Information / Communication:

     • Pocket watches and clocks exist, although the former are expensive enough to limit their ownership to those who require such and/or have the liquid assets to afford them. Chances are, however, that your character is liable to settle for telling time via public clocks or the good ol' sun.

     • Public clocks do exist in most cities. Think Big Ben, or just a grandfather clock in some business' lobby.

     • Telegraph technology exists, but in its infancy. The electricity generation technology does not exist to make full use of it, nor to implement it in large scale networks.

     • Long-distance communication is often done via semaphore or courier. The former involves tall towers with signal lamps or mirrors and occasionally flags. Most navies prefer to use flags, while airships lean towards the larger vessel separations allowed by light-based signaling. It does require the airships to carry large batteries to power their signal lamps, though, so many merchantmen make do with an "airship semaphore" involving larger flags flown in a particular order below the gondola or behind the airship. Slower, but easier to see than a guy waving two tiny flags about.

     • Lens grinding has evolved to the point of producing decent telescopes for the discerning traveller. They're still expensive enough to warrant only one or two on any given vessel, though.

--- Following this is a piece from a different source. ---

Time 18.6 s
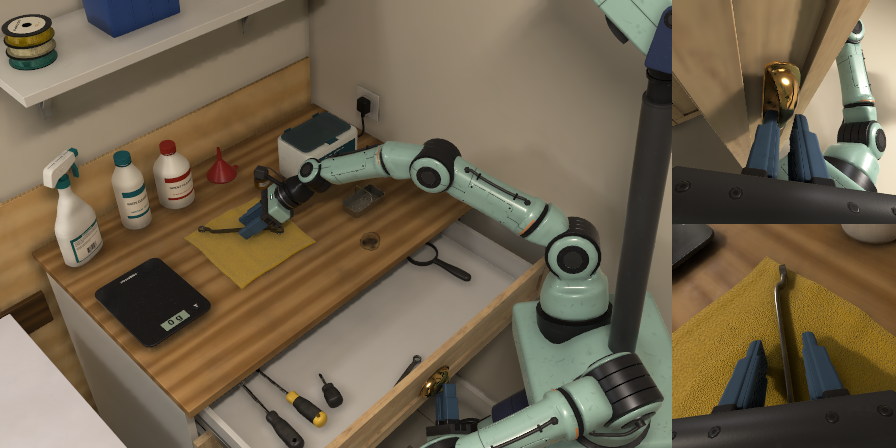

     • Insert fountain pens here.

     • Typewriters exist, although they're very similar in shape and form to the Hansen Writing Ball (1) – one of the first commercial typewriters. I'll be honest, the fact that it looks steampunk as all get out was a major selling point in my mind.

 

Comments (1)

Dat said

at 3:48 am on Jul 30, 2009

Using the comments here to expand on what Erica's mentioned in-edit. Noble gasses are so called because they have this property of, well, not reacting with anything. That's why it took us so dang long to produce any noticable quantity of helium, and part of why the loss of the USS Akron was such a blow. Anyhow, it cannot be produced biologically as that would require some form of chemical reaction. Other lifting gasses are ammonia and methane, both of which are common biological agents.